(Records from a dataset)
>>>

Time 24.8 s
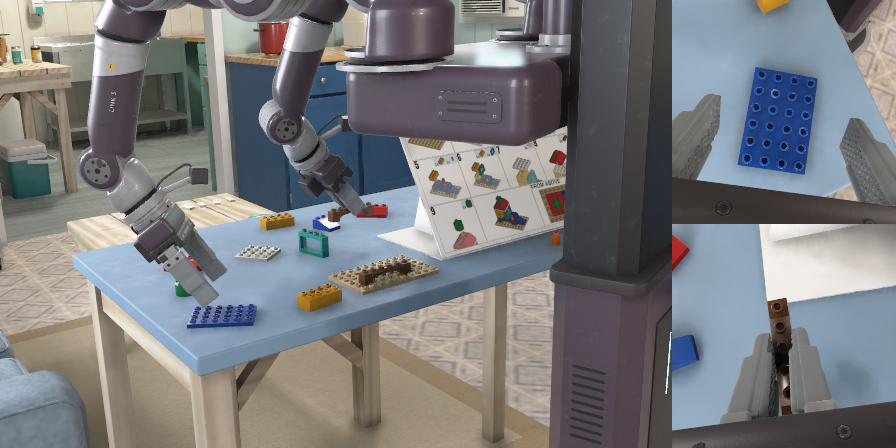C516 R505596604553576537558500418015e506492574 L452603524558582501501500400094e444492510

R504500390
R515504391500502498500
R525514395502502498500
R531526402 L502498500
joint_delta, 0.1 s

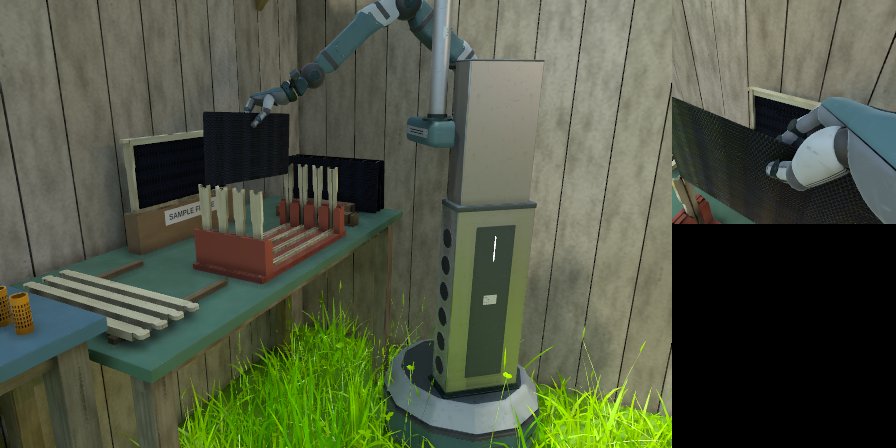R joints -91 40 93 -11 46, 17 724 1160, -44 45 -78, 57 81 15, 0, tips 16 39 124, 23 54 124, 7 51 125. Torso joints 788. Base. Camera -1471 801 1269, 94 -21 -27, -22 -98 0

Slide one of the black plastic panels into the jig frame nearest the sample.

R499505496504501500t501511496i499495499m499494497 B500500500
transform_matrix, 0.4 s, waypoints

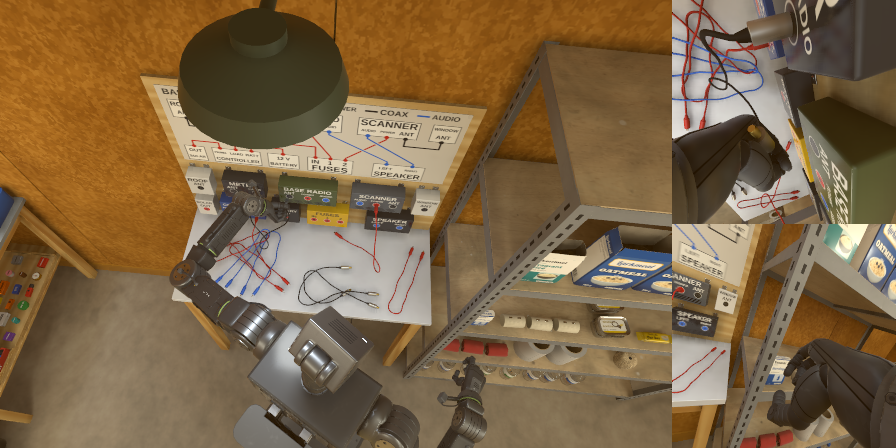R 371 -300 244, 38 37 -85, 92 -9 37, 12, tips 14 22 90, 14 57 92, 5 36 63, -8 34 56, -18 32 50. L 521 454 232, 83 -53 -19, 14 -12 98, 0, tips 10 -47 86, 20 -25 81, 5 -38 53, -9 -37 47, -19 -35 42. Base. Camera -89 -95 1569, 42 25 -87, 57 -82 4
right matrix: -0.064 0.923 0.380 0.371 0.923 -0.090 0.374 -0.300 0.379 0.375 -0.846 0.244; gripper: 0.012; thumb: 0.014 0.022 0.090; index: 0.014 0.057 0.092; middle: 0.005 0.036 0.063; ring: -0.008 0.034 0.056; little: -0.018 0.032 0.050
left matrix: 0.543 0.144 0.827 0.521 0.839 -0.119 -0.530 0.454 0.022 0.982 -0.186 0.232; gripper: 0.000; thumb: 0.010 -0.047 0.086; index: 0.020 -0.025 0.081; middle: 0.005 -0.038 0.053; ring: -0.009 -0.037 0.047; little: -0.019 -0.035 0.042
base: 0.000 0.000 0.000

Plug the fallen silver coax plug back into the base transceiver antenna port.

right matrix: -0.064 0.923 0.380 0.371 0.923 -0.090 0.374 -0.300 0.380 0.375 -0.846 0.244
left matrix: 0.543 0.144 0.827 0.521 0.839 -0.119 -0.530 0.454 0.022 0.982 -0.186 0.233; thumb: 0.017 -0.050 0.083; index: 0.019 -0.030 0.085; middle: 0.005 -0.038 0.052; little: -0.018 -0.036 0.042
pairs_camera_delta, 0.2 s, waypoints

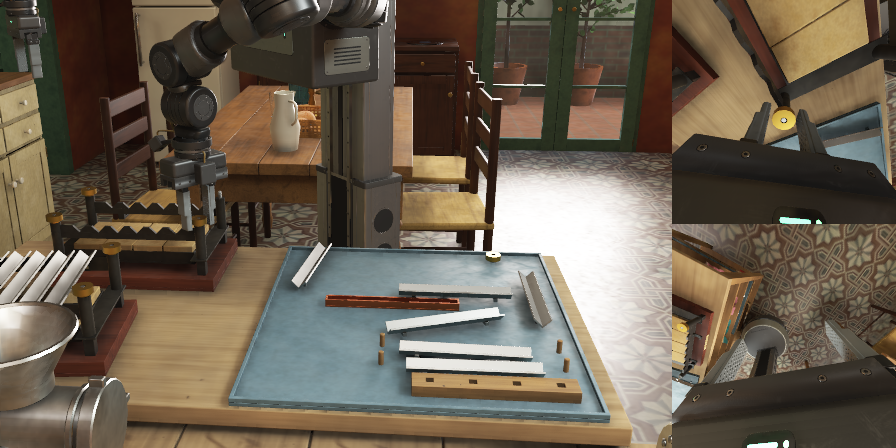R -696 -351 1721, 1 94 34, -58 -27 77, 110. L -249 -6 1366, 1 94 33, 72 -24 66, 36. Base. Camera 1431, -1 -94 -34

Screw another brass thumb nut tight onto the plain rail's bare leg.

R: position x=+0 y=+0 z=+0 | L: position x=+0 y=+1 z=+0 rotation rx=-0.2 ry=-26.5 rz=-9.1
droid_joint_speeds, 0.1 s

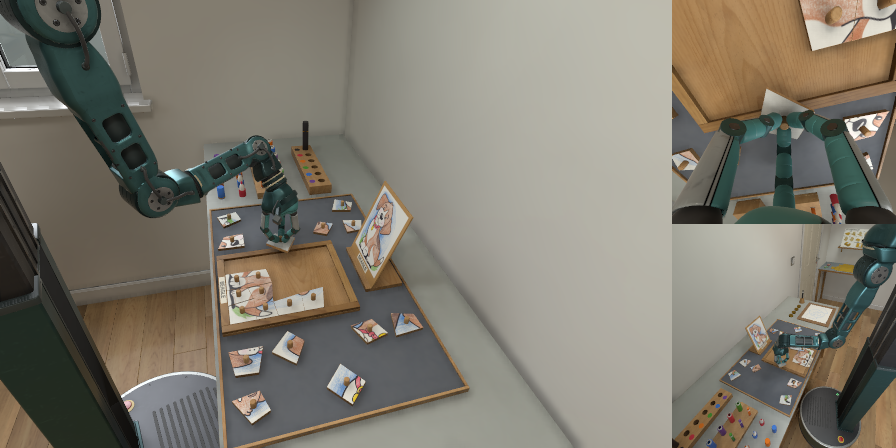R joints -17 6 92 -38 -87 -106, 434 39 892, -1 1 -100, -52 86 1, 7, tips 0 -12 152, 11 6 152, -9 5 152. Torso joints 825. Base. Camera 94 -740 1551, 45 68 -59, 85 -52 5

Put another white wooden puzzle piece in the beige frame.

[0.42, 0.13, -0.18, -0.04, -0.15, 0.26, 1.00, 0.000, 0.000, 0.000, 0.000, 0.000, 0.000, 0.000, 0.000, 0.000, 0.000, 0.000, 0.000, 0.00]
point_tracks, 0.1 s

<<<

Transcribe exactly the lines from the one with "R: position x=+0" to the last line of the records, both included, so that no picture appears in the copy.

R: position x=+0 y=+0 z=+0 | L: position x=+0 y=+1 z=+0 rotation rx=-0.2 ry=-26.5 rz=-9.1
droid_joint_speeds, 0.1 s

R joints -17 6 92 -38 -87 -106, 434 39 892, -1 1 -100, -52 86 1, 7, tips 0 -12 152, 11 6 152, -9 5 152. Torso joints 825. Base. Camera 94 -740 1551, 45 68 -59, 85 -52 5

Put another white wooden puzzle piece in the beige frame.

[0.42, 0.13, -0.18, -0.04, -0.15, 0.26, 1.00, 0.000, 0.000, 0.000, 0.000, 0.000, 0.000, 0.000, 0.000, 0.000, 0.000, 0.000, 0.000, 0.00]
point_tracks, 0.1 s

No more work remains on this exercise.